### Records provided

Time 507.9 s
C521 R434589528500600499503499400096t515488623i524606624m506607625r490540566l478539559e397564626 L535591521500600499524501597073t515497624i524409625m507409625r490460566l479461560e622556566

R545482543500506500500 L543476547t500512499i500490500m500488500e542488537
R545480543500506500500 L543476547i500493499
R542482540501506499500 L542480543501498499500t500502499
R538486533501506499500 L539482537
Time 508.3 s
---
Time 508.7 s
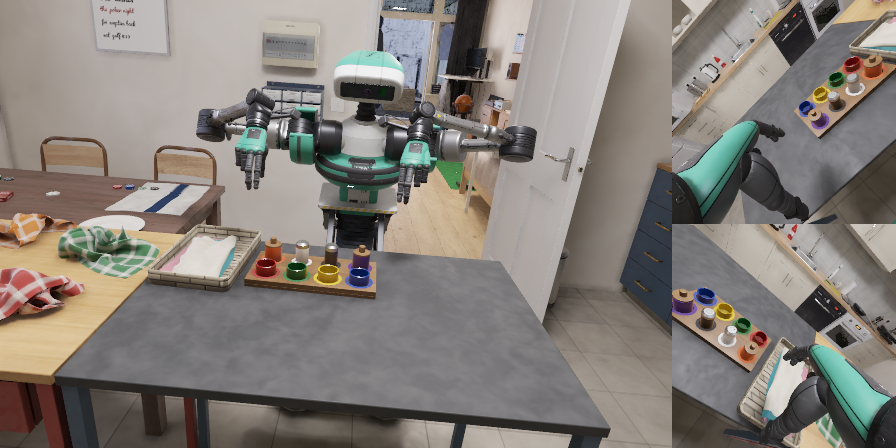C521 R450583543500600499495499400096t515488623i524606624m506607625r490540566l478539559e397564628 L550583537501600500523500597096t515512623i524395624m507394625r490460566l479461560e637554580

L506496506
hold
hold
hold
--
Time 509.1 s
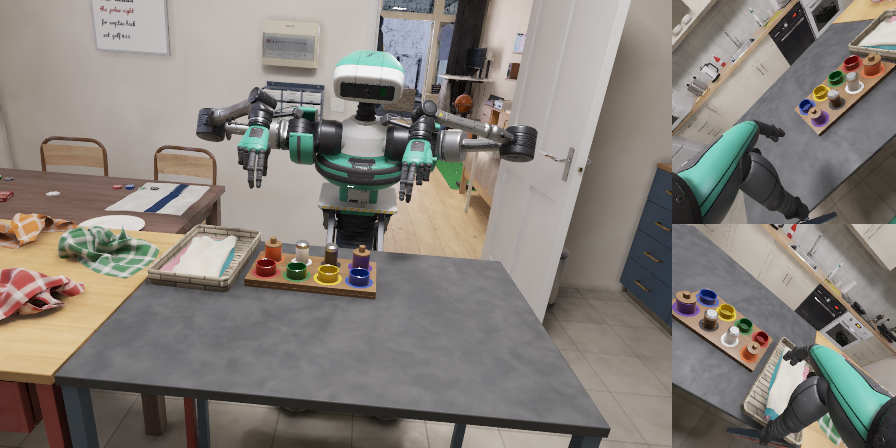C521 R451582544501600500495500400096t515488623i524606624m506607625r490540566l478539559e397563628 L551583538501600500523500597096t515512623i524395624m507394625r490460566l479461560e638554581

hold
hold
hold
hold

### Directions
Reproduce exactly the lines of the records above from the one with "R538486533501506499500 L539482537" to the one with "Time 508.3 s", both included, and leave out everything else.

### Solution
R538486533501506499500 L539482537
Time 508.3 s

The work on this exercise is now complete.